Waste to Wealth: Sustainable Synthesis of Green Tea-Derived Quantum Dots for Nanomolar Detection of Fe3+ Ions and Ascorbic Acid

Abstract

Highly fluorescent carbon quantum dots are synthesized from green tea leaves via microwave pyrolysis and abbreviated as G-CQDs. This eco-friendly method utilizes a renewable, low-cost, and easily accessible carbon source, with water as the solvent, aligning with green and sustainable synthesis. High-resolution transmission electron microscopy analysis reveals an average particle size of ≈2 nm. The nitrogen content in green tea leaves facilitates surface functionalization of G-CQDs, confirmed by X-ray photoelectron spectroscopy and Fourier transform infrared spectroscopy techniques. The G-CQDs exhibit excitation wavelength-dependent behavior and a high photoluminescence quantum yield of ≈45%, eliminating the need for surface passivation. The G-CQDs show excellent photostability and environmental stability when tested under varying pH, irradiation time, and ionic strength.
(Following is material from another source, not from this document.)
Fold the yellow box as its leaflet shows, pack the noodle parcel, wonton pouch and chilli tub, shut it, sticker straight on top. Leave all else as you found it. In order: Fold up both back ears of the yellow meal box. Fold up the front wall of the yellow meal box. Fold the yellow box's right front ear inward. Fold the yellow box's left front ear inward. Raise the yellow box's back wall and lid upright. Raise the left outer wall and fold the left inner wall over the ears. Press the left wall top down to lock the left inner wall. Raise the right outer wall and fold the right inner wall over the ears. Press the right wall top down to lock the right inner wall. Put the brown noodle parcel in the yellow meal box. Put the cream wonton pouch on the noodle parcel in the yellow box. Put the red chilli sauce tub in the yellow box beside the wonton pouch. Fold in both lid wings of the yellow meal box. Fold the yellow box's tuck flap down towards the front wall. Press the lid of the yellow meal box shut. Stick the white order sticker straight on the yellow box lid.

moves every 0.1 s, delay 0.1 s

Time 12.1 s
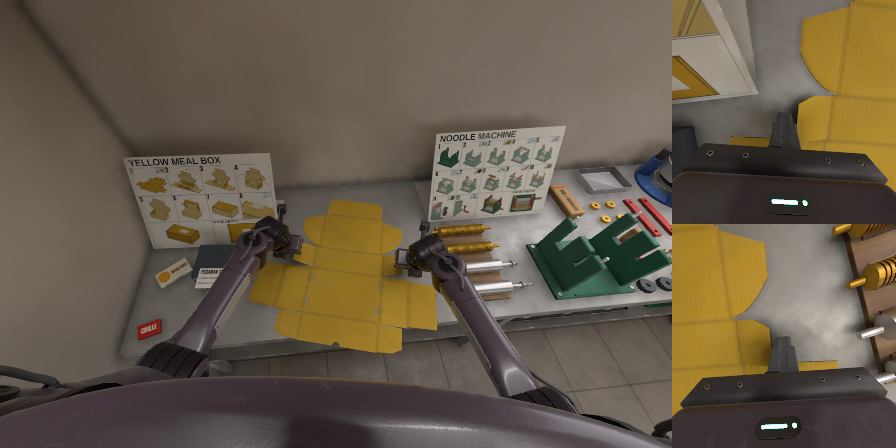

Additionally, they demonstrate high selectivity and sensitivity for detecting Fe³⁺ ions with a detection limit of 2 nM through fluorescence quenching. The fluorescence is restored in the presence of ascorbic acid (AA) due to a redox reaction with Fe³⁺ ions, with a detection limit of 13 nM. This dual-sensing capability makes G-CQDs a promising nanoprobe for rapid and on-site detection of Fe³⁺ ions and AA.